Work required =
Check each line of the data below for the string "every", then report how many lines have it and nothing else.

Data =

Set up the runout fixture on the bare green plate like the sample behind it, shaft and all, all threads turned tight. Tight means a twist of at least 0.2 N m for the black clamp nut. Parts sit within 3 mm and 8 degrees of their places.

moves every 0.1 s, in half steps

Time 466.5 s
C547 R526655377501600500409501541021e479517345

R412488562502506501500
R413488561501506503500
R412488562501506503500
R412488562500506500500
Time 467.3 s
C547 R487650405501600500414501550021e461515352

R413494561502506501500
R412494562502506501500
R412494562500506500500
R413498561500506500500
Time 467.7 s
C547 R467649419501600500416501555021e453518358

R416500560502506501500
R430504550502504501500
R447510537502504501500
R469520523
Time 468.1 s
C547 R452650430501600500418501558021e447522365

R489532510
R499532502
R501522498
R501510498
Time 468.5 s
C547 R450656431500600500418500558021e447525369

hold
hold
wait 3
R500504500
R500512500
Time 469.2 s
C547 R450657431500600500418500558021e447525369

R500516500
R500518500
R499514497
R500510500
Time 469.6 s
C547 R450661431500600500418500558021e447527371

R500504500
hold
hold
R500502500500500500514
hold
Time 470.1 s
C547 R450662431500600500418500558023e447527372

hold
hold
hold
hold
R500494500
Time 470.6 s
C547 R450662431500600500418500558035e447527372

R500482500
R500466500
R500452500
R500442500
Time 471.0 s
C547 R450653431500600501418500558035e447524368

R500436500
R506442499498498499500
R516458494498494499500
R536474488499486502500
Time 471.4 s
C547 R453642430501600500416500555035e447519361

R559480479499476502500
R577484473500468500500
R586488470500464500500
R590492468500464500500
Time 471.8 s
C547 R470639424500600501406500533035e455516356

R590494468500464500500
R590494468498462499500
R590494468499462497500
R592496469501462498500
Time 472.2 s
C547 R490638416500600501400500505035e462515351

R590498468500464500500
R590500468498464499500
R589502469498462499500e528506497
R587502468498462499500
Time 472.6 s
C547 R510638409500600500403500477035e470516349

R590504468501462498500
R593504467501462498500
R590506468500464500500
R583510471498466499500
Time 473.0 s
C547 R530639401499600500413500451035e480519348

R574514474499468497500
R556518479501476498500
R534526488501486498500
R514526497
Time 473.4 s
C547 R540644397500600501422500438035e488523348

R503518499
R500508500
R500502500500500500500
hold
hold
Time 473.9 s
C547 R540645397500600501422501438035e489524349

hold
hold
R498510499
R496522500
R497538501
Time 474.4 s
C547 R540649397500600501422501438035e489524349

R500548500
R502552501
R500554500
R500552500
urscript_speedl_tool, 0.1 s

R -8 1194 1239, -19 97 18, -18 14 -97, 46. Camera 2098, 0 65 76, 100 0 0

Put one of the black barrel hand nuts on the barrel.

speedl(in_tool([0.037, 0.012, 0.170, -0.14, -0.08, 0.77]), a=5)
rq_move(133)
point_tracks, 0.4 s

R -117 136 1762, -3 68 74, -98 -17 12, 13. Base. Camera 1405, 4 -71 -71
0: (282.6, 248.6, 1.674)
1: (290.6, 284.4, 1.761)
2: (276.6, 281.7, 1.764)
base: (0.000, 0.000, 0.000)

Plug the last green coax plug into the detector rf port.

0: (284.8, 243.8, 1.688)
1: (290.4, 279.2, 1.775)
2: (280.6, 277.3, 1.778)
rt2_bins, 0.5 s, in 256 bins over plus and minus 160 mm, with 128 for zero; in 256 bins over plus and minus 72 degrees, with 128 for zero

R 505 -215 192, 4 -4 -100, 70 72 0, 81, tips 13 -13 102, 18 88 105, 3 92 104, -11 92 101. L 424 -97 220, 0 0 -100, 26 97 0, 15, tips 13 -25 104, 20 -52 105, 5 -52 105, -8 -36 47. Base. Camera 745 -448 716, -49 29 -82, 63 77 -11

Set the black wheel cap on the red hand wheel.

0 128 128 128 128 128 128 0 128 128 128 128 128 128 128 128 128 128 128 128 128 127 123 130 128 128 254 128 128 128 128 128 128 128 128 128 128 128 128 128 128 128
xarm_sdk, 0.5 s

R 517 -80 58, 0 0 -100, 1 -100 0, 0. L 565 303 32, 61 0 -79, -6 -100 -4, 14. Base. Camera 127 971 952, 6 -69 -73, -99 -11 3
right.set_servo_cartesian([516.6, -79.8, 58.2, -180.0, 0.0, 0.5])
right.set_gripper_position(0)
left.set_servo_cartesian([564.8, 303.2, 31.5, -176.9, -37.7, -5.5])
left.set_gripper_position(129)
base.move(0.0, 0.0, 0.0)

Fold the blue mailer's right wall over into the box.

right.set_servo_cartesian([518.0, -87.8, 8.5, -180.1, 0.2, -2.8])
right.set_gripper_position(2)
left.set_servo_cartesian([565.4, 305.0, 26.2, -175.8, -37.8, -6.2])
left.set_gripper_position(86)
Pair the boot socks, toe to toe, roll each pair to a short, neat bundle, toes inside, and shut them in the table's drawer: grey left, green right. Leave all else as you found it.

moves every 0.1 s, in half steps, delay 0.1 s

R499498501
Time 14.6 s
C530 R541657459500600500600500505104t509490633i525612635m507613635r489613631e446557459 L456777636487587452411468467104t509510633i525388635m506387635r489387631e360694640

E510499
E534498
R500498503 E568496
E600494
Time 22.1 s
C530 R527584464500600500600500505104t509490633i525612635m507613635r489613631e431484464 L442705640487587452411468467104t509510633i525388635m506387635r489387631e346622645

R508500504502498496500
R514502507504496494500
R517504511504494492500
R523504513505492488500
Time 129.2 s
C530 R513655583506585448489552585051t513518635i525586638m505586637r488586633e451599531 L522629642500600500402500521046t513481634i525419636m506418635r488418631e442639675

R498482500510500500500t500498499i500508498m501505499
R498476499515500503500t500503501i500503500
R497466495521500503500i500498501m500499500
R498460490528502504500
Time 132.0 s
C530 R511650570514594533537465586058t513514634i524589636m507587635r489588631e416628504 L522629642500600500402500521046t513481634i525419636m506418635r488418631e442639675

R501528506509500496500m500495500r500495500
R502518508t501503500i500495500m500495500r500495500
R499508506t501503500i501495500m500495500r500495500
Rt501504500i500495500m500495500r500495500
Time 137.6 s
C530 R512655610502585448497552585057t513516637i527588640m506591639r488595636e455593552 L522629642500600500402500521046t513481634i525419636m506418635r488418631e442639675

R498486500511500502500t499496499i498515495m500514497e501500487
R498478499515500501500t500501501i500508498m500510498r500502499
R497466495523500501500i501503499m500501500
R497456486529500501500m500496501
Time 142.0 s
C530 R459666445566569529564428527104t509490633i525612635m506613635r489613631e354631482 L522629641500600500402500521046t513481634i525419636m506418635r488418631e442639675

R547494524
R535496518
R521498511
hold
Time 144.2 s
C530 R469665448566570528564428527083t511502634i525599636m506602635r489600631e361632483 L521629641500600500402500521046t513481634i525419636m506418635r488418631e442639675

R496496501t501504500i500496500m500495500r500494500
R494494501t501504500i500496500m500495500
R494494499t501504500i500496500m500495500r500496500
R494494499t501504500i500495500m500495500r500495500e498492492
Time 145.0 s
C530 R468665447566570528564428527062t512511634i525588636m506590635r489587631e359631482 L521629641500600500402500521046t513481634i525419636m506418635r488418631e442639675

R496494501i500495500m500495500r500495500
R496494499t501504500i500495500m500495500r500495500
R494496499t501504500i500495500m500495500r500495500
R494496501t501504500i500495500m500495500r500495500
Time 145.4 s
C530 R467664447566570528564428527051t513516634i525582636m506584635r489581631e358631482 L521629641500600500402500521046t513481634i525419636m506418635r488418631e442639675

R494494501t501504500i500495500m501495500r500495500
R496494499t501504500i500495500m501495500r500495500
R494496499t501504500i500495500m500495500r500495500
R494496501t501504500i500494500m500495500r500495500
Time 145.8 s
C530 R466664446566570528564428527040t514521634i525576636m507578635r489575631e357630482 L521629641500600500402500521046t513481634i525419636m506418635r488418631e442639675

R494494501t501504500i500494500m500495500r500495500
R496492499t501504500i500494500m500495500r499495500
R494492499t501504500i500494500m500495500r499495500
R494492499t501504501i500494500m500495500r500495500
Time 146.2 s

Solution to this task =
2